Cyber incidents are the new summer travel obstacle
Add Axios as your preferred source to
see more of our stories on Google.
Illustration: Shoshana Gordon/Axios
Add cyberattacks to the long list of headaches that travelers have to brace for heading into a busy Labor Day weekend.
Why it matters: System outages and service delays are now a normal part of the flying experience, between last month's CrowdStrike outage and last weekend's cyberattack on Seattle-Tacoma International Airport.
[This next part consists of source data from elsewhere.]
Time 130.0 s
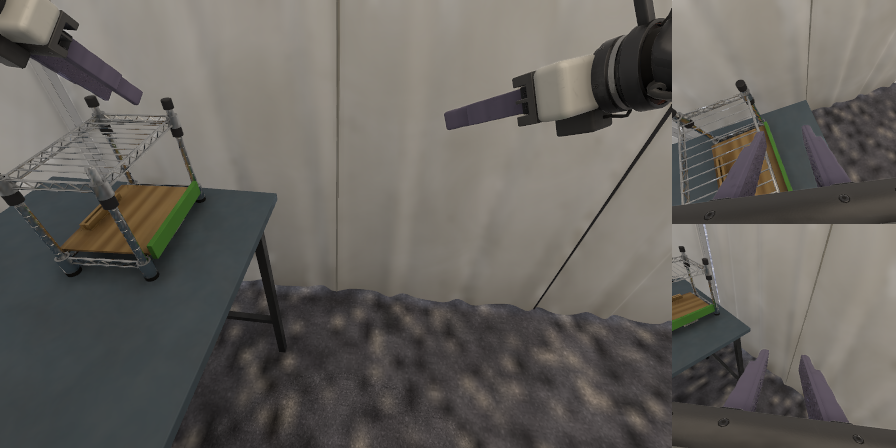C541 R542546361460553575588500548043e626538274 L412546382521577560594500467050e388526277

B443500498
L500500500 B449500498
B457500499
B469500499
Driving the news: International carriers, as well as Frontier, Spirit, Sun Country and JetBlue, still don't have access to some of the Seattle airport's online ticketing and baggage systems after a cyberattack last weekend.
- The airport's Wi-Fi, electronic displays, TSA wait-time screens, and lost and found were also still offline Thursday.
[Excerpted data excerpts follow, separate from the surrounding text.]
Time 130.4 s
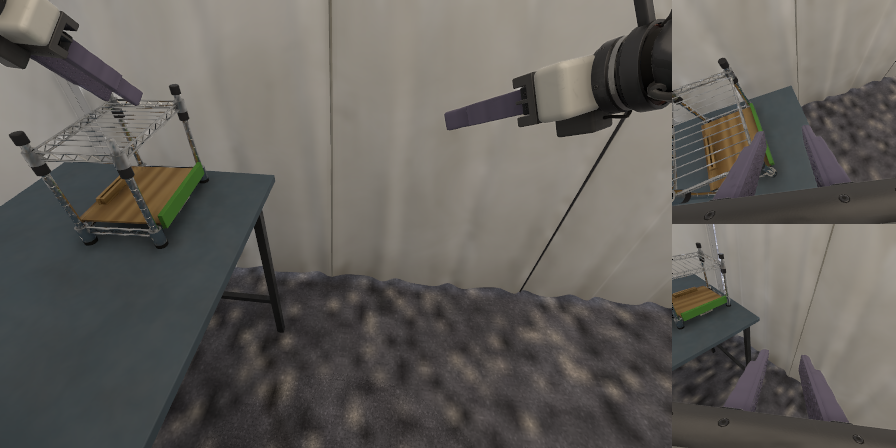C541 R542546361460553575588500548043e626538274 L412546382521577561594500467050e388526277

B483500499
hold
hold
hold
- On Wednesday, the airport shared photos on X of employees writing gate assignments and departure times on a whiteboard to replace offline monitors.
- The airport has also reassigned some of its employees in other divisions to the terminal floor to assist travelers who may need help navigating their travel without these key online processes.
Flashback: Last month's global CrowdStrike outage — caused by a faulty security update and not a malicious hacker — led to thousands of flight cancellations.
- Delta Air Lines said it suffered at least $500 million in damages and threatened to sue CrowdStrike and Microsoft to recoup the costs.
The big picture: It's not just the aviation industry. Consumers are facing cyberattacks everywhere they go, from hospitals and schools to major retailers.
- Both cybercriminals and nation-state hackers have increasingly been going after U.S. critical infrastructure in recent years.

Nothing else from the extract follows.